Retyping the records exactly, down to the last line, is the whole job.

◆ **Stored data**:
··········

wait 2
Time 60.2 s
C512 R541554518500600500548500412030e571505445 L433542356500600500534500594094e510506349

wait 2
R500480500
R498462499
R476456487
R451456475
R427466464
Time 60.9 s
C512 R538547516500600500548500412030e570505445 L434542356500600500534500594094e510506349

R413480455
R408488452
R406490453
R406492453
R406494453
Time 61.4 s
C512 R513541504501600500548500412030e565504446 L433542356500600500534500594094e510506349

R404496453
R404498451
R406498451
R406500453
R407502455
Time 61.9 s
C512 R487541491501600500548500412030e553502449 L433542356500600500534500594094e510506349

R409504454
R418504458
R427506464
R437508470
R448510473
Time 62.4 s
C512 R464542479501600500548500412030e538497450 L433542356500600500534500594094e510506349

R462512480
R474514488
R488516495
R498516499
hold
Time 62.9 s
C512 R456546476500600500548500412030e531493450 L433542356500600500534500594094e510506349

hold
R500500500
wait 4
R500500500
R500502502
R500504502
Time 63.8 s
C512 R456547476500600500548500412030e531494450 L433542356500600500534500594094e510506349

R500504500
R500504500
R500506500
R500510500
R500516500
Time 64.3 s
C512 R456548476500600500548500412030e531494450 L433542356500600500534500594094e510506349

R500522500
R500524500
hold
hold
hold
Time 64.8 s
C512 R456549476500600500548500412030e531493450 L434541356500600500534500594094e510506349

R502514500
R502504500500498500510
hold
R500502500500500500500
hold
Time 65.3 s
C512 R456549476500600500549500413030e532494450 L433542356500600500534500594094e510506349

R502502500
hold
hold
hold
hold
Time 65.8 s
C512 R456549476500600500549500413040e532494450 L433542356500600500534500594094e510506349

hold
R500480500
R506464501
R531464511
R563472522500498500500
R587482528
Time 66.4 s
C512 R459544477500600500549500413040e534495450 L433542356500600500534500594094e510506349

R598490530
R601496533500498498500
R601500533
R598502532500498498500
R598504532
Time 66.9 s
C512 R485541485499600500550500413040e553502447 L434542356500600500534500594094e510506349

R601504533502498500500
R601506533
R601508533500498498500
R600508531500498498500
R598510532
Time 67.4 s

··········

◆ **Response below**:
wait 2
Time 60.2 s
C512 R541554518500600500548500412030e571505445 L433542356500600500534500594094e510506349

wait 2
R500480500
R498462499
R476456487
R451456475
R427466464
Time 60.9 s
C512 R538547516500600500548500412030e570505445 L434542356500600500534500594094e510506349

R413480455
R408488452
R406490453
R406492453
R406494453
Time 61.4 s
C512 R513541504501600500548500412030e565504446 L433542356500600500534500594094e510506349

R404496453
R404498451
R406498451
R406500453
R407502455
Time 61.9 s
C512 R487541491501600500548500412030e553502449 L433542356500600500534500594094e510506349

R409504454
R418504458
R427506464
R437508470
R448510473
Time 62.4 s
C512 R464542479501600500548500412030e538497450 L433542356500600500534500594094e510506349

R462512480
R474514488
R488516495
R498516499
hold
Time 62.9 s
C512 R456546476500600500548500412030e531493450 L433542356500600500534500594094e510506349

hold
R500500500
wait 4
R500500500
R500502502
R500504502
Time 63.8 s
C512 R456547476500600500548500412030e531494450 L433542356500600500534500594094e510506349

R500504500
R500504500
R500506500
R500510500
R500516500
Time 64.3 s
C512 R456548476500600500548500412030e531494450 L433542356500600500534500594094e510506349

R500522500
R500524500
hold
hold
hold
Time 64.8 s
C512 R456549476500600500548500412030e531493450 L434541356500600500534500594094e510506349

R502514500
R502504500500498500510
hold
R500502500500500500500
hold
Time 65.3 s
C512 R456549476500600500549500413030e532494450 L433542356500600500534500594094e510506349

R502502500
hold
hold
hold
hold
Time 65.8 s
C512 R456549476500600500549500413040e532494450 L433542356500600500534500594094e510506349

hold
R500480500
R506464501
R531464511
R563472522500498500500
R587482528
Time 66.4 s
C512 R459544477500600500549500413040e534495450 L433542356500600500534500594094e510506349

R598490530
R601496533500498498500
R601500533
R598502532500498498500
R598504532
Time 66.9 s
C512 R485541485499600500550500413040e553502447 L434542356500600500534500594094e510506349

R601504533502498500500
R601506533
R601508533500498498500
R600508531500498498500
R598510532
Time 67.4 s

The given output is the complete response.